Rockhurst, who knocked off Hutchinson 28-21 (at home) in the series' first game in 2008, converted on all three PAT kicks and blocked Travis Hirt's point-after-boot following Salt Hawk safety-turned-running back Ben Heeney's 1-yard plunge for a touchdown in the overtime frame.
Hawklet punter Eric Orscheln also stepped up, pinning Hutchinson at its own 2-yard line, just before Trey Randle sacked Salt Hawk signal caller Trevor Turner for a safety to open scoring in the first quarter. Hutchinson punt returners found very little running room throughout the contest.
"It always does. Literally it always does come down to the kicking game," Severino said of special teams being the difference in most ball games of this stature. "Coaches always blow smoke about special teams, but you gotta work on them.

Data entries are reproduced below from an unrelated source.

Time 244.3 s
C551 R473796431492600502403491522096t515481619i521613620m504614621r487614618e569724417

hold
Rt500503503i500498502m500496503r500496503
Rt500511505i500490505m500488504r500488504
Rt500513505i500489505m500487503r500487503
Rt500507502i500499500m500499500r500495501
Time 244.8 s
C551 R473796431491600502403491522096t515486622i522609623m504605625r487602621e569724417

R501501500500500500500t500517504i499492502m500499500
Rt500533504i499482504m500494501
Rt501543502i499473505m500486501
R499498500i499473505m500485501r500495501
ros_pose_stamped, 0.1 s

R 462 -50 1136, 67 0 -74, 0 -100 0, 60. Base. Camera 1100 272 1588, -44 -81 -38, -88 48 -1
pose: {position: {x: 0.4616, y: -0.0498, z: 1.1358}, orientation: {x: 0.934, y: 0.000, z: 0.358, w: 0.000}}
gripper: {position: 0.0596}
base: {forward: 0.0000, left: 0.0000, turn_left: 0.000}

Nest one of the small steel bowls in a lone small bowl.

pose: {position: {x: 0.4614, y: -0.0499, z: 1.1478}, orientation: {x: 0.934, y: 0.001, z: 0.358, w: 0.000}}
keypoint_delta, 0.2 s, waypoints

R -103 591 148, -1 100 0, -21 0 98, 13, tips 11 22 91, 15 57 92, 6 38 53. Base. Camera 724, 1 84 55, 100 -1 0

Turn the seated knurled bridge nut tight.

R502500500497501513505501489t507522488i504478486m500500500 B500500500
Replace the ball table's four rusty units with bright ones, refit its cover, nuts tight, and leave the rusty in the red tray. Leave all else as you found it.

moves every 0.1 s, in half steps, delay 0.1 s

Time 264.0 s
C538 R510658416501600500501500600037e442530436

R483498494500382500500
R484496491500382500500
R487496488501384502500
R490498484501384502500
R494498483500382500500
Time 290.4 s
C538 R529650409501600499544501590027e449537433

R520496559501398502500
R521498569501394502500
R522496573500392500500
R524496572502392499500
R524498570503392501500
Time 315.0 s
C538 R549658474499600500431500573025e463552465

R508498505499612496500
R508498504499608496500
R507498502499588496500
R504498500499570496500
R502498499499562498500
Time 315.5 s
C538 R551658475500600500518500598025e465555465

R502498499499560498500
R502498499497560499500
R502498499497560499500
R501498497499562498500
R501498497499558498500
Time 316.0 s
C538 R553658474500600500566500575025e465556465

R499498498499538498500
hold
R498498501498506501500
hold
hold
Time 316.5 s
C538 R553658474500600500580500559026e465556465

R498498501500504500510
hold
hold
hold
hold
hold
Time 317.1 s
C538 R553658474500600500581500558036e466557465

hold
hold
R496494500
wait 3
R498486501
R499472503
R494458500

We work on them a lot.
"We have a great kicker - a great punter. We tell our kids that that's their role...that's what they do - and they have to do it well. We expect that out of them."
Hutchinson answered the Rockhurst safety by getting a 29-yard field goal from Hirt, giving Hutchinson its only lead in regulation, 3-2, with five minutes remaining before halftime. Heeney's 30-yard run to the Rockhurst 19-yard line set up Hirt's scoring opportunity.
Rockhurst's
Noah Pearl answered when the 6-foot, 193-pound senior running back capped an 11-play, 77-yard drive with a 16-yard run to head into intermission with a 9-3 advantage.
"Noah was a different guy here tonight than he was a year ago," Severino said. "Last year he ran a little more tentative.
"Noah Pearl did a great job and we got some great blocking from (tight end) Danny Tapko on the end. Our fullback Ryan Karlin was able to kick that outside guy out, so we really started to put things together."
Hutchinson averaged nearly 52 points a game a year ago, so trailing 9-3 at intermission was a little out of character for the Salt Hawks, who had a 22-game winning streak heading into the contest.
But Salt Hawk coach Randy Dreiling said his offense just needed some fine-tuning.
"We felt like we didn't capitalize on our opportunities," Dreiling said of his team's first half performance. "We missed three extra points and missed a wide open receiver.
"We knew if we made some adjustments we would be fine. We blocked well and started running the ball in the second half."
Pearl, who finished the night with 191 yards rushing on 24 carries, responded again early in the third quarter after Rockhurst recovered a Salt Hawk fumble at the Hutchinson 28. Two plays later, Pearl raced in from 24 yards out to put the Hawklets up 16-3.
Dreiling didn't appear to be too concerned.
"We have a little different mentality on the sidelines," Dreiling said in dealing with rare two-score deficits. "It doesn't matter if we're up by 60 points or down by a couple of scores. We try not to worry about it. We just try to go out and play good football.
"Heck, you can be up by 21 points in a game and not be playing very well."
Hutchinson did respond. Following a deep pass to Salt Hawk tight end Jerome Roehm, earlier in the drive, Heeney found pay dirt from a yard out to close Hutchinson to within 16-10.

Hutchinson's Ben Heeney (2) can't find much running room.
Photo by Dean Backes
Pearl and Heeney traded 3-yard scoring runs before Salt Hawk quarterback Trevor Turner closed out regulation with a 1-yard run to knot the score at 22-22 in the fourth quarter.
Rockhurst quarterback Frank Arbanas answered Heeney's overtime plunge with one of his own and Hawklet kicker Griffin Bins added the PAT to send the Hawklet sideline racing onto the field.
"It feels good to fight to the end," Pearl said of winning the classic grudge match with border rival Hutchinson. "We fight to the end and that's what we've been doing here every single game.
"This is a fun football game. Last year they beat us pretty bad and we had to come down here and prove to them that that wasn't us. That was not Rockhurst football, and that's what it's all about."